28: Adding Buttons and Event Listeners
In Java Swing, whenever you want to have components react to a click event on a button, you need to attach those components to an ActionListener, then pass the ActionListener object. Learn how to do all that right here.
29: Java Swing: BorderLayout
When creating user interfaces (UI) in Java Swing, laying out what you want your users to see is very important. In such cases, you’d want to use the many helpful capabilities of the layout-manager class known as BorderLayout, which is the topic of this lesson.
30: Java Swing: FlowLayout
With FlowLayout, as you add components, they’ll be aligned horizontally (in a row) if the frame length is small; then FlowLayout will create more rows to accommodate the placement of the components. Take a look at how this works in the code.
31: Java Swing: BoxLayout
A BoxLayout is a layout manager that either stacks components on top of each other or places them in a row. In this lesson, learn how to use your programming skills to create a BoxLayout so you can see how all of this works.
32: Java Swing: Build a Fun Graphical User Interface
Time to bring your Java Swing skills to life onscreen. Here, build a fun Java Swing graphical user interface (GUI) application. You’ll draw a circle in the middle of a frame, and each time you click anywhere on the frame, the circle will change color randomly.
33: Android Studio: Setup, Emulator, and First App
In the first of several more lengthy, in-depth lessons on building your very own Android app, learn how to work with project templates, how to choose the right set of libraries and functionalities, how to set up emulators that can test your apps as you develop them, and more.

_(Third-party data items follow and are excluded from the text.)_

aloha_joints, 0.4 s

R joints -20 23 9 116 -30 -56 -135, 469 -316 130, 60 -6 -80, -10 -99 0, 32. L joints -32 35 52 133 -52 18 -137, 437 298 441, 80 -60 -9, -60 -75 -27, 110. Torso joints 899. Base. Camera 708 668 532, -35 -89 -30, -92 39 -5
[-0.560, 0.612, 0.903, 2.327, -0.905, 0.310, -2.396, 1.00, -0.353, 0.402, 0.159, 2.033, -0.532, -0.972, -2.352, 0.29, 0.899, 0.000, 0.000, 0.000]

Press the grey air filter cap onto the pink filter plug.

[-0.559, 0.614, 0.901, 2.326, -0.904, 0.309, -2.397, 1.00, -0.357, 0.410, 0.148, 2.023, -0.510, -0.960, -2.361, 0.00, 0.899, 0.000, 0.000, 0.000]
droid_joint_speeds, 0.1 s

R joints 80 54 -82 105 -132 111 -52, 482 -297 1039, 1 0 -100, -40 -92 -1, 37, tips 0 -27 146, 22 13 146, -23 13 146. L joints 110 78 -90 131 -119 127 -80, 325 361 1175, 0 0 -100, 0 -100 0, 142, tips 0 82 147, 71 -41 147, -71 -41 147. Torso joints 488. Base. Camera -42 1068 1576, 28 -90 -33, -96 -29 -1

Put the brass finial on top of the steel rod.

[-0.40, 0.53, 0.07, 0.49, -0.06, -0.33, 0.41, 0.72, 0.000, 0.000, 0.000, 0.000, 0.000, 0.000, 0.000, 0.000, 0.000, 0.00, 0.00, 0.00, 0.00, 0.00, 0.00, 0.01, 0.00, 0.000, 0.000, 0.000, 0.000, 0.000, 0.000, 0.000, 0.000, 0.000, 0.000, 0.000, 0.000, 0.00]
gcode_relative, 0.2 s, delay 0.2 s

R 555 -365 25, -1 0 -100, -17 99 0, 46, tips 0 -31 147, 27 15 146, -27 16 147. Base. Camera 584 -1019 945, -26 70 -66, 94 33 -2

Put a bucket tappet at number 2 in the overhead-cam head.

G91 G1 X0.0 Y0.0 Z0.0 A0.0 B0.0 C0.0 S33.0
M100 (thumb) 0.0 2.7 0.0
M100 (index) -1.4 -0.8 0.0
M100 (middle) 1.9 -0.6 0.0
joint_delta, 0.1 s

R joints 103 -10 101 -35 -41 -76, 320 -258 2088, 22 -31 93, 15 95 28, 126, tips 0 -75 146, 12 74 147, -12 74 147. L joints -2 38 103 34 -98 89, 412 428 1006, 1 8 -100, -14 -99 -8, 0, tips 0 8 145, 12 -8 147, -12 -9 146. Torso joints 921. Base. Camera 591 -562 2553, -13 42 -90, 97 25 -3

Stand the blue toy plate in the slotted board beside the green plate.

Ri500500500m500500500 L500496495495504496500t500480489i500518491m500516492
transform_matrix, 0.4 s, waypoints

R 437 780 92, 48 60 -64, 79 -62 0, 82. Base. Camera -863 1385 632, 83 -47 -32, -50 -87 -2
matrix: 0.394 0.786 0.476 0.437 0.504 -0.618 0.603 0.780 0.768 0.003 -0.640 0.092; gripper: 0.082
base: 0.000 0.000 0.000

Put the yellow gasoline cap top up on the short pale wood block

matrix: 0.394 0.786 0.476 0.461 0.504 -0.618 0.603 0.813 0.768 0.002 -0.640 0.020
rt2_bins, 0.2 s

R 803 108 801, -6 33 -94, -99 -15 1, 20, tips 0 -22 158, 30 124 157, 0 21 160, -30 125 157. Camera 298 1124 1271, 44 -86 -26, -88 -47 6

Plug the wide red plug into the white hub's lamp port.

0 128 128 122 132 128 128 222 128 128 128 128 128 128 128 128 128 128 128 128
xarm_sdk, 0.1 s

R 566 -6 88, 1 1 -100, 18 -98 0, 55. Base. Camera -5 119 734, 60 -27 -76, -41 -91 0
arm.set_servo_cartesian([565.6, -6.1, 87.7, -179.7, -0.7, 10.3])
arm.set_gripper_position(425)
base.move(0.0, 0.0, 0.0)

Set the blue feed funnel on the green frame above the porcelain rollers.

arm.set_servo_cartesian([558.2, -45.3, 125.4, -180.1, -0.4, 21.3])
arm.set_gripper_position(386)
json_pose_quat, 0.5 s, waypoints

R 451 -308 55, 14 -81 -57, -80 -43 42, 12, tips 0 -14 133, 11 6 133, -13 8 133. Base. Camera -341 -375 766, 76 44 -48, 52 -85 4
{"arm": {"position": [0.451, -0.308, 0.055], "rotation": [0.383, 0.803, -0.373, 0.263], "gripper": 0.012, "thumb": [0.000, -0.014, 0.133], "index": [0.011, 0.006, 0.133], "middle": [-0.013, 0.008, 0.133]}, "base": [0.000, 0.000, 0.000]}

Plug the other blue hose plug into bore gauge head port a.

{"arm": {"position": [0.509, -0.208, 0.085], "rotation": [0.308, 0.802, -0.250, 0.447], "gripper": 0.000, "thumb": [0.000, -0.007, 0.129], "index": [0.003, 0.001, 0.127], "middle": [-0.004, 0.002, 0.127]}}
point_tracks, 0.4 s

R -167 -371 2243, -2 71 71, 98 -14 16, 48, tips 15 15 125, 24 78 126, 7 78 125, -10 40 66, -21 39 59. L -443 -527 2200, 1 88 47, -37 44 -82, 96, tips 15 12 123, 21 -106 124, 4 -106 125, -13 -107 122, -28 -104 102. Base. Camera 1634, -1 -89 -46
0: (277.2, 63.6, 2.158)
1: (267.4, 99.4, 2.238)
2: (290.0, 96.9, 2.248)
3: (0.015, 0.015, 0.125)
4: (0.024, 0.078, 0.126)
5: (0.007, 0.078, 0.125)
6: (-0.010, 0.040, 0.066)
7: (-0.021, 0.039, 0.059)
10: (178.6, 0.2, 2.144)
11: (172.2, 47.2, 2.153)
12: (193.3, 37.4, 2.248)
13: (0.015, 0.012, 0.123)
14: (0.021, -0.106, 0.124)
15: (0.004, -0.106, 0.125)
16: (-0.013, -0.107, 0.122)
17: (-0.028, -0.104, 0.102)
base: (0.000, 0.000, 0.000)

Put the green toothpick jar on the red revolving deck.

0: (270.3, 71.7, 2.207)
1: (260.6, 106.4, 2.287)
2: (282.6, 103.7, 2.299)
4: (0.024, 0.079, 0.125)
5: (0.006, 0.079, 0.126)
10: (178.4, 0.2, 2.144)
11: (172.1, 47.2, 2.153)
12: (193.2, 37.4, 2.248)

34: Android Project Structure
An Android app project is structured to separate the user interface (UI) from the logic (Java code). This structure makes creating Android apps much easier for the developer. Here, take a close look at both structural sides of your Android project.
35: Android EditText and the strings.xml File
Mobile apps are interactive. Users want to be able to add data and have the app do what it needs to do and then output some results. See how to enable users to add input to your app so, when a button is clicked, the app will show what they’ve entered.
36: Build an Inspiring Android App
Learn how to create an app that randomly shows an inspirational quotation onscreen when the user clicks a button. By the end of this concluding lesson, you’ll have built a simple yet fun Android application from scratch, with tips for how you can then enhance it in your own unique ways.